Graduate Institute of Photonics and Optoelectronics, National Taiwan University, No. 1, Roosevelt Road, Section 4, Taipei, Taiwan

Published: 21 July 2017 by MDPI AG in The 7th International Multidisciplinary Conference on Optofluidics 2017 in The 7th International Multidisciplinary Conference on Optofluidics 2017
MDPI AG, 10.3390/optofluidics2017-04184

The forming process of the lens is conducted in an automated CNC (Computer numerical control) machining process for designed aspherical lenses [1]. Even though the aspherical lens surface, such as freeform, can be manufactured by CNC method, the processes involved in making lenses are often expensive buying the CNC tools. In this paper, we present a simple method for making aspherical lenses in a PDMS mold by a 3D printer. A fabrication method has been developed to cast the Norland optical adhesive 65 (NOA65) film using a polydimethylsiloxane (PDMS) mold defined by a 3D printer. Therefore, we can duplicate the same shape lenses.

In Figure 1, we connect a plunger into a plastic syringe with the end cut-off. A 3D printed model [2] , which has a circular hole on a rectangular plate, is pasted on the flange extender. After the 3D printed model is immersed within PDMS, we push the plunger and inject the air into the PDMS. The captive bubble has the aspherical shape because the large density difference between the air and PDMS.

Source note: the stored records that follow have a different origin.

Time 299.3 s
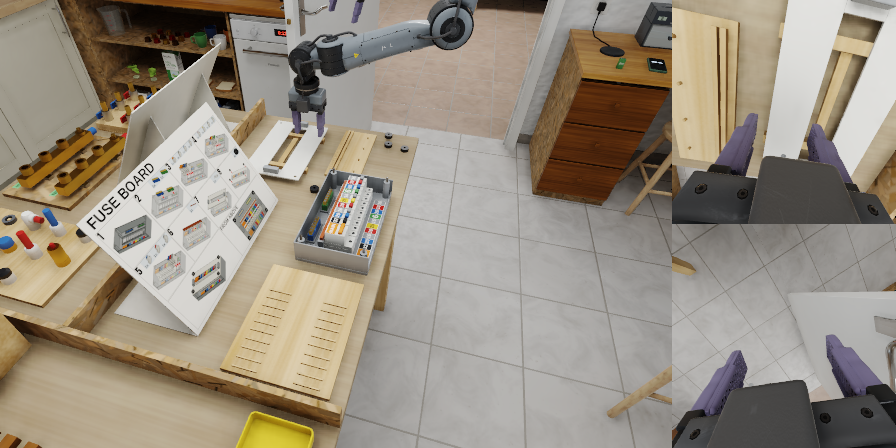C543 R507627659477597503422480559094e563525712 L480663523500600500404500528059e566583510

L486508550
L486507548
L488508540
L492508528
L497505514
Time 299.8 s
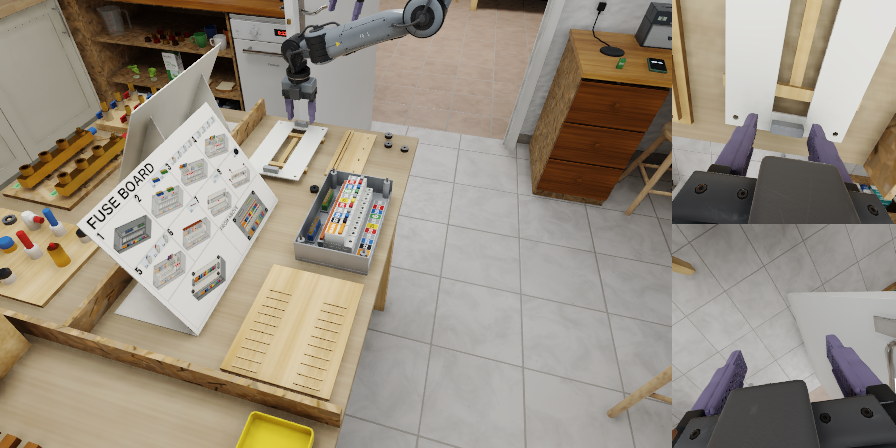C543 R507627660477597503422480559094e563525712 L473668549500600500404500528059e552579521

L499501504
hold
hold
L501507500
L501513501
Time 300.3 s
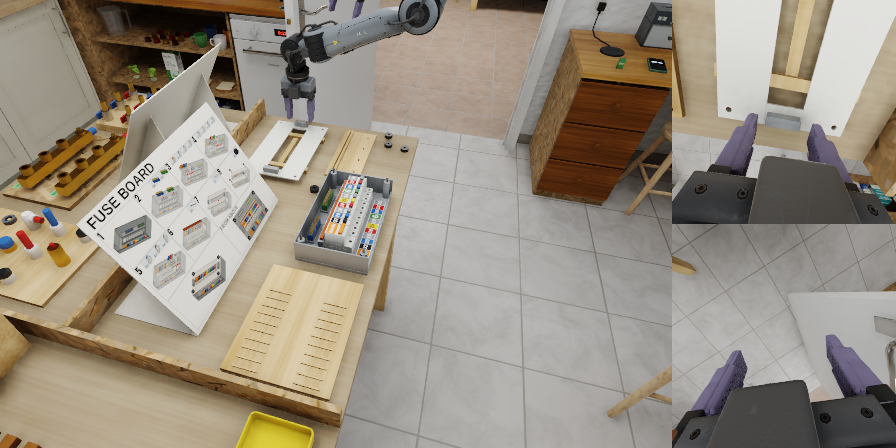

In the situation of fluid statics, we consider two cases: PDMS sessile drop on the solid substrate and sessile bubble on the 3D printed mold. We assume the tangent lines of the sessile bubble and the sessile drop have same angle with the horizontal line by choosing the proper 3D printed mold for the bubble and the proper substrate for the drop. Because the net upward buoyancy force is equal to the magnitude of the weight of fluid displaced by the body, the bubble and the drop have the similar shapes when the bubble and the drop have the same surface tension. Here, we introduce the axisymmetric drop shape analysis for sessile drops [3] to predict the shape of the sessile bubble. Figure 2 shows the simulation results of Young-Laplace analytical approximation for capillary constant: 0 mm-2(black line) and 0.4 mm-2 (red line), with 1800 contact angle apex radius: (a) 2 mm, (b) 2.5 mm, (c) 3 mm. The shape becomes more aspherical when the apex radius increases.

Once the PDMS is hardened after a half day, we separate the PDMS mold from the 3D printed mold in Figure 3(a). In Figure 3(b), we fill the NOA 65 into the bubble space of the PDMS mold and put a microscopic slide on the mold. Then, we can use ultra-violet (UV) light to cure adhesive, and take out the lens to be a plano-convex lens. Because the adhesive will be hardened in about thirty minutes, we can prepare the PDMS molds with different bubble shapes in a laboratory and made the lenses in a very short time when we need to use them.

Figure 4 shows the different NOA 65 lenses from the molds under injecting different air volumes into the PDMS. In summary, smooth lenses with different diameters radius of curvatures can be fabricated using a mold made by a 3D printer.